The Government of the Canary Islands has sided with the Cabildo of Lanzarote by upholding the appeal for reconsideration filed by the president, María Dolores Corujo, against the authorization of the ‘Vista Mar Wind Farm’ project, of 6.00 MW, promoted by Renovertis, SL, in the municipality of Teguise.
As soon as she learned of the agreement, the president of the Cabildo stated: “I expected us to be proven right, because we are, although we share with the Government of the Canary Islands the need to promote renewable energies, but we understand that their deployment must be orderly to guarantee the conservation of our most valuable asset, our landscape.”
It all began in October 2021, when the Minister of Ecological Transition, Fight against Climate Change and Territorial Planning declared the works necessary for the execution of the ‘Vista Mar Wind Farm’ project to be of general interest. Thus began the exceptional procedure provided for in article 6 bis of Law 11/1997, of December 2, regulating the Canary Islands Electricity Sector.
Said article establishes that, for reasons of “urgency” or “exceptional interest”, the Government ministry competent in Energy “may declare the general interest of the works necessary” for generation, transport or electrical distribution facilities.
During said exceptional procedure, the mandatory consultation with the Cabildo of Lanzarote was carried out regarding the conformity or nonconformity of the project with the territorial and urban planning in force. The Cabildo of Lanzarote, in effect, responded and opposed, but the General Directorate of Energy, erroneously reported that the Cabildo had not responded to the request for a report, a silence that was not such but that gave rise to the misunderstanding that it was favorable to the installation of the wind farm.
Said exceptional procedure culminated with the authorization of the ‘Vista Mar Wind Farm’. As is natural, the Cabildo of Lanzarote filed an appeal for reconsideration alleging, in short, that, “contrary to what is indicated in the background of the Decree”, the Cabildo “did expressly show, through its governing bodies, its disagreement with the proposed installation”, and it was requested “that Decree 46/2022, of February 24, be suspended and revoked.”
Among its arguments, the Cabildo of Lanzarote stated that this type of authorization “in practice involves resorting to an alleged general interest (…) at the cost of generating a significant landscape impact on an island of special vulnerability.” On the other hand, it underlined that the landscape of Lanzarote “presents a special fragility since the absence of significant reliefs and the lack of wooded areas mean that any intervention in the rural environment is easily appreciable from a great distance when precisely the conservation of the island landscape constitutes, now yes, an objective of general interest.”

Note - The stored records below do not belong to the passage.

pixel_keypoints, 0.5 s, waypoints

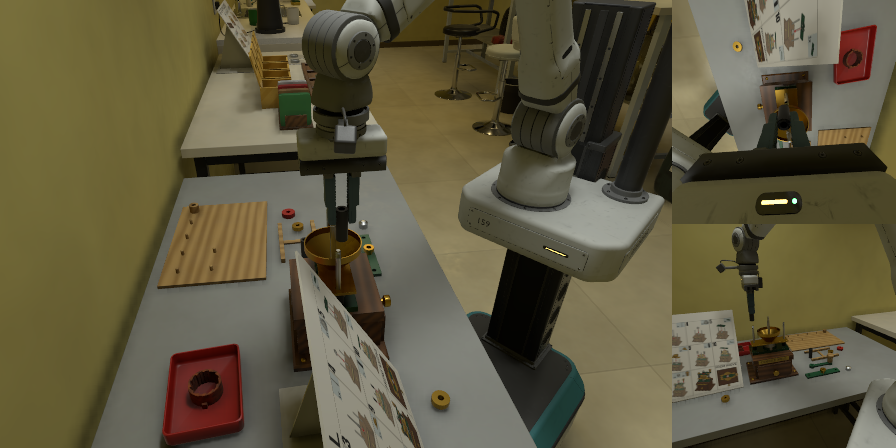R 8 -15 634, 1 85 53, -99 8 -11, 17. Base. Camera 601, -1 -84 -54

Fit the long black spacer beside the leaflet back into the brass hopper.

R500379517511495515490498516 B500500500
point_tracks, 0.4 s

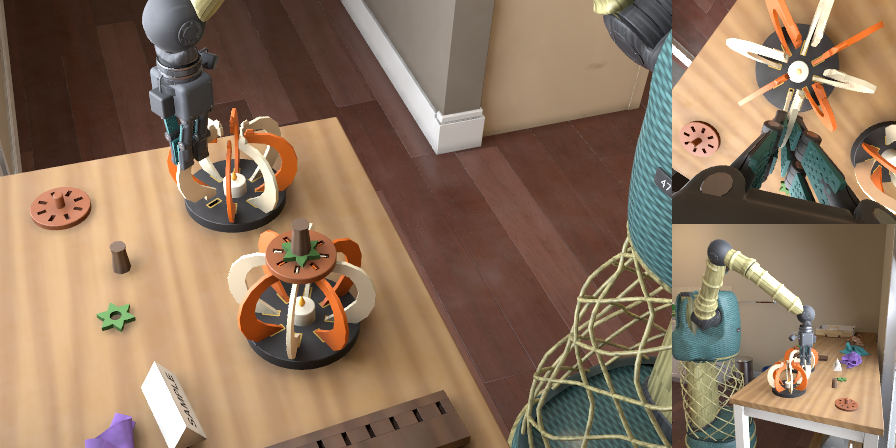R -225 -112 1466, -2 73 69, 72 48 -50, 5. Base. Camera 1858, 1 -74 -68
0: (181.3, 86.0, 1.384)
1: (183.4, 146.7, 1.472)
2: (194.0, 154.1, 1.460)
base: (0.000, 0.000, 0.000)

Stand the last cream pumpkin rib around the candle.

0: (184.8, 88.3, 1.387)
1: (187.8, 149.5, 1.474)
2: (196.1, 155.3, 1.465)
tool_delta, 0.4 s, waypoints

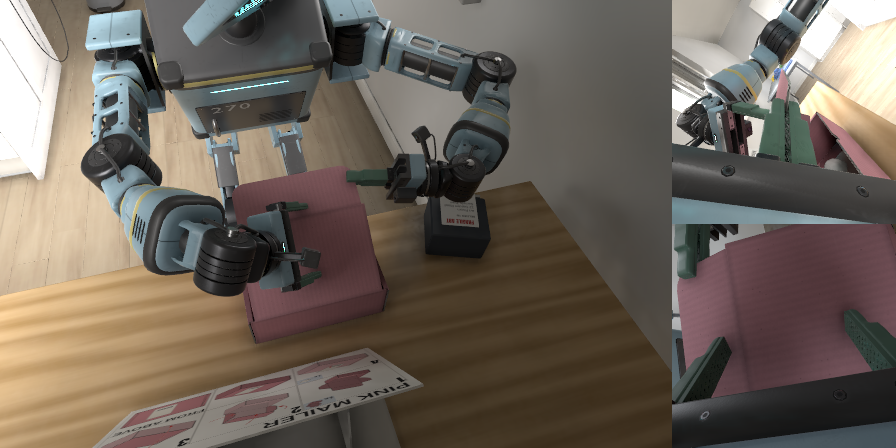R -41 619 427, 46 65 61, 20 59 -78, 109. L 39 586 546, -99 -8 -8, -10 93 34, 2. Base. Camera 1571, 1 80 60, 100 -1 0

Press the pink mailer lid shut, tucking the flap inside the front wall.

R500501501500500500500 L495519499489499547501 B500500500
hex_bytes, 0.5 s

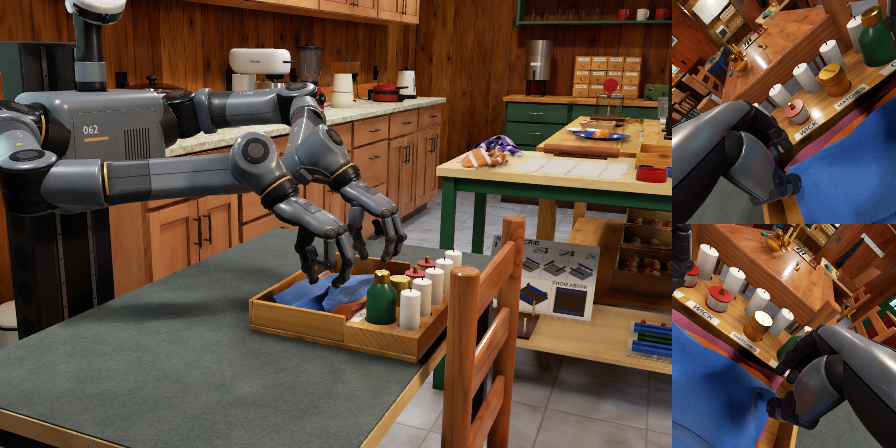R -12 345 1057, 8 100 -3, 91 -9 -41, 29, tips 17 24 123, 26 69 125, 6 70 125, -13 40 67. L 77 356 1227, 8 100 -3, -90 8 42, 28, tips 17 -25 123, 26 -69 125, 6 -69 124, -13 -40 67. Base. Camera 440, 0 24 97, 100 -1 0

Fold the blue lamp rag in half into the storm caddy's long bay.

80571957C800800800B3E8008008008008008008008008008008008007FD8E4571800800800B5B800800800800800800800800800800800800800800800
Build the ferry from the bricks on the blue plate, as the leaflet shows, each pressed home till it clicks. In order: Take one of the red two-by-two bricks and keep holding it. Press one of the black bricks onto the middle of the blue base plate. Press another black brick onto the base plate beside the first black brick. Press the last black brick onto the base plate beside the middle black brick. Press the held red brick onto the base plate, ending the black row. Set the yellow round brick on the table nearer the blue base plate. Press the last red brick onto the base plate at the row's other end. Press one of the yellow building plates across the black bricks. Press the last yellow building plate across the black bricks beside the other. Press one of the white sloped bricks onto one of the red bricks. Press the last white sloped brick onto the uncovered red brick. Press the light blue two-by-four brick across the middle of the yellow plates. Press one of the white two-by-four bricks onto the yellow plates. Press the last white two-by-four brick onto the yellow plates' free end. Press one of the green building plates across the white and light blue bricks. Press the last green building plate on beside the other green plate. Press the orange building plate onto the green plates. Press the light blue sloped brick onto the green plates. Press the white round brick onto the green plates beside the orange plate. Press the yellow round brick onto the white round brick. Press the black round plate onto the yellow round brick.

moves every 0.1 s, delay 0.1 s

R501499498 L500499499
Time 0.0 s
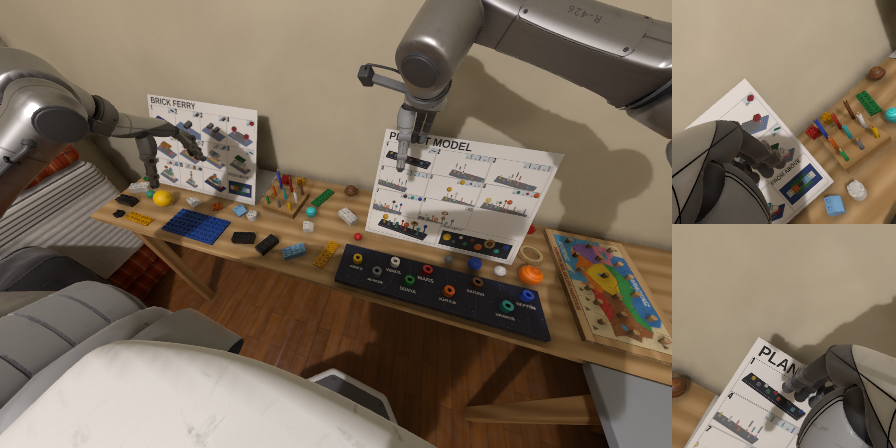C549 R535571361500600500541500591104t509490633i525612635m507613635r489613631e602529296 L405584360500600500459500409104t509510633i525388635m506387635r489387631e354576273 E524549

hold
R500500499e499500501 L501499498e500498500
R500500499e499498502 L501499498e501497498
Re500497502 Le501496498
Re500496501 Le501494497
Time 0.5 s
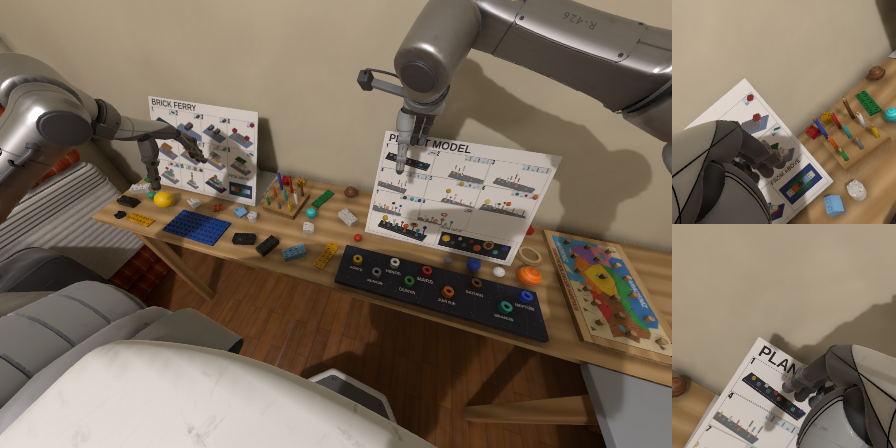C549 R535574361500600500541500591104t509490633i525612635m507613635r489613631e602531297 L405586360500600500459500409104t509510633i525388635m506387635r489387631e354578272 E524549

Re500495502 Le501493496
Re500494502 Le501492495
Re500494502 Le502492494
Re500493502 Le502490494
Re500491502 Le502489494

In addition, the Cabildo expressed “its willingness to drastically increase the percentage of electricity generated through renewables, but also considers the need to regulate, through a specific instrument, the locations in which this type of facility can be deployed.”
The new Decree corrects the error committed and states that the agreement adopted by the Cabildo of Lanzarote “was not sent by the General Directorate of Energy, so it was not submitted to the Government of the Canary Islands, which is why it is reasonable to consider that the Governing Council lacked a relevant element for the adoption of the agreement, as well as that, had it known the unfavorable opinion of the Island Corporation, that agreement would have been unfavorable.”